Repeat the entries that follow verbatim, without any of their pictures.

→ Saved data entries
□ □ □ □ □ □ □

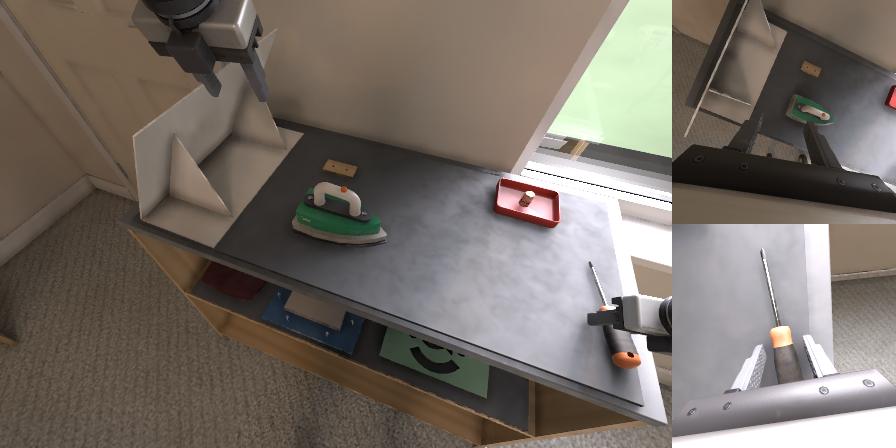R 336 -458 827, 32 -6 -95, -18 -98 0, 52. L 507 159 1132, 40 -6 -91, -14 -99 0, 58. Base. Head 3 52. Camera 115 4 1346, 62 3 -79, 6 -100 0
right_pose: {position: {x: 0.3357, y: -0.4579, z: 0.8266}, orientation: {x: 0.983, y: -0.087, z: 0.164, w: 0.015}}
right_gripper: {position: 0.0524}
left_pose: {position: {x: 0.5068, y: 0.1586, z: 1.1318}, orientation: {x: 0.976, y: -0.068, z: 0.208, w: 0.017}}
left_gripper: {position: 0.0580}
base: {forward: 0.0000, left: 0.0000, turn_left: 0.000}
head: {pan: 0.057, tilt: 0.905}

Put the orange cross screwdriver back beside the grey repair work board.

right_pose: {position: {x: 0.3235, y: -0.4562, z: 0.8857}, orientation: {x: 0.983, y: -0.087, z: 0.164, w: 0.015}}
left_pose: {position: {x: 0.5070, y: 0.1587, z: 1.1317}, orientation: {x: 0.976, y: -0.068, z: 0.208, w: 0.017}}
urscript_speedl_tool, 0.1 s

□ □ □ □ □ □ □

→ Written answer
R 336 -458 827, 32 -6 -95, -18 -98 0, 52. L 507 159 1132, 40 -6 -91, -14 -99 0, 58. Base. Head 3 52. Camera 115 4 1346, 62 3 -79, 6 -100 0
right_pose: {position: {x: 0.3357, y: -0.4579, z: 0.8266}, orientation: {x: 0.983, y: -0.087, z: 0.164, w: 0.015}}
right_gripper: {position: 0.0524}
left_pose: {position: {x: 0.5068, y: 0.1586, z: 1.1318}, orientation: {x: 0.976, y: -0.068, z: 0.208, w: 0.017}}
left_gripper: {position: 0.0580}
base: {forward: 0.0000, left: 0.0000, turn_left: 0.000}
head: {pan: 0.057, tilt: 0.905}

Put the orange cross screwdriver back beside the grey repair work board.

right_pose: {position: {x: 0.3235, y: -0.4562, z: 0.8857}, orientation: {x: 0.983, y: -0.087, z: 0.164, w: 0.015}}
left_pose: {position: {x: 0.5070, y: 0.1587, z: 1.1317}, orientation: {x: 0.976, y: -0.068, z: 0.208, w: 0.017}}
urscript_speedl_tool, 0.1 s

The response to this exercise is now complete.